Mayfield v. Swafford

435 N.E.2d 953, 106 Ill. App. 3d 610, 62 Ill. Dec. 155, 1982 Ill. App. LEXIS 1875
CourtAppellate Court of Illinois
DecidedMay 14, 1982
Docket81-83
StatusPublished
Cited by20 cases

This text of 435 N.E.2d 953 (Mayfield v. Swafford) is published on Counsel Stack Legal Research, covering Appellate Court of Illinois primary law. Counsel Stack provides free access to over 12 million legal documents including statutes, case law, regulations, and constitutions.

Bluebook
Mayfield v. Swafford, 435 N.E.2d 953, 106 Ill. App. 3d 610, 62 Ill. Dec. 155, 1982 Ill. App. LEXIS 1875 (Ill. Ct. App. 1982).

Opinion

JUSTICE JONES

delivered the opinion of the court:

After a trial before the circuit court of Franklin County sitting without a jury, judgment was rendered for plaintiffs on count I of their amended complaint in the amount of $11,381. That count alleged that the parties had entered into an oral contract for the construction of a swimming pool on plaintiffs’ property and that defendant failed to construct the swimming pool in a “good workmanlike manner which will result in the plaintiffs having to repair the pool.”
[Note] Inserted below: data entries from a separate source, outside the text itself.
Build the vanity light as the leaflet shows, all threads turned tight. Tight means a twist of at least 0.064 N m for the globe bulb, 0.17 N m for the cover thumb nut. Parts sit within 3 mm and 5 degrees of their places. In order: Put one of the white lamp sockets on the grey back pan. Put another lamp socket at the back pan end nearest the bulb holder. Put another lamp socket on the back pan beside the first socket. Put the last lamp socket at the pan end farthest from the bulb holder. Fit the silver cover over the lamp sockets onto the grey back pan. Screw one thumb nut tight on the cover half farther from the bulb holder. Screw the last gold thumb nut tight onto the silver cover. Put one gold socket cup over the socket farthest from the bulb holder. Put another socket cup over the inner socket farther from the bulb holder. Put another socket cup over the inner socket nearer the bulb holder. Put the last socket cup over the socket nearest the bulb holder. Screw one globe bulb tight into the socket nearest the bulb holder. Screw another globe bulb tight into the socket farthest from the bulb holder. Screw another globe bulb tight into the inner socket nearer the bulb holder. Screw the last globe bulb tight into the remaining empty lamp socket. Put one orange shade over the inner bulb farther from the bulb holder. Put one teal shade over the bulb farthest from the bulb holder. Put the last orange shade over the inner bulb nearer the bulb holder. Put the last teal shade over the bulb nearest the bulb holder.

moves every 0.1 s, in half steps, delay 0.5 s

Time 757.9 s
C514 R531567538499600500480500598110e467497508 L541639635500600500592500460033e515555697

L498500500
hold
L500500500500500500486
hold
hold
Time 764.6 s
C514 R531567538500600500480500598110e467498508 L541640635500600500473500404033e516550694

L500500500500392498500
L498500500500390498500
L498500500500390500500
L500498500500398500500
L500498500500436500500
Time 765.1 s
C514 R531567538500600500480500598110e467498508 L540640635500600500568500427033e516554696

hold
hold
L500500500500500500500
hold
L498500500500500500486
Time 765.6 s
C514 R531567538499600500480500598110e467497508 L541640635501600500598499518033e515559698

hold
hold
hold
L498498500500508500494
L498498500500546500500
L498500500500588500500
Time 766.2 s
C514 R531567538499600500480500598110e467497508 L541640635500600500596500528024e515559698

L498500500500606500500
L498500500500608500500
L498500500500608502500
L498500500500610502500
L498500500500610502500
Defendant contends that the pool did not show evidence of being defective at the time of completion and was accepted and used by plaintiffs. Therefore, the pool was not defective.

Evidence was presented that the swimming pool, which was built of concrete blocks at a contract price of $7,000, was not properly constructed and that the results of the improper construction were cracking and movement of some of the blocks, breaks in the pipes between the filter and pool, floating of the vinyl pool liner, cracking of the concrete deck and loss of water.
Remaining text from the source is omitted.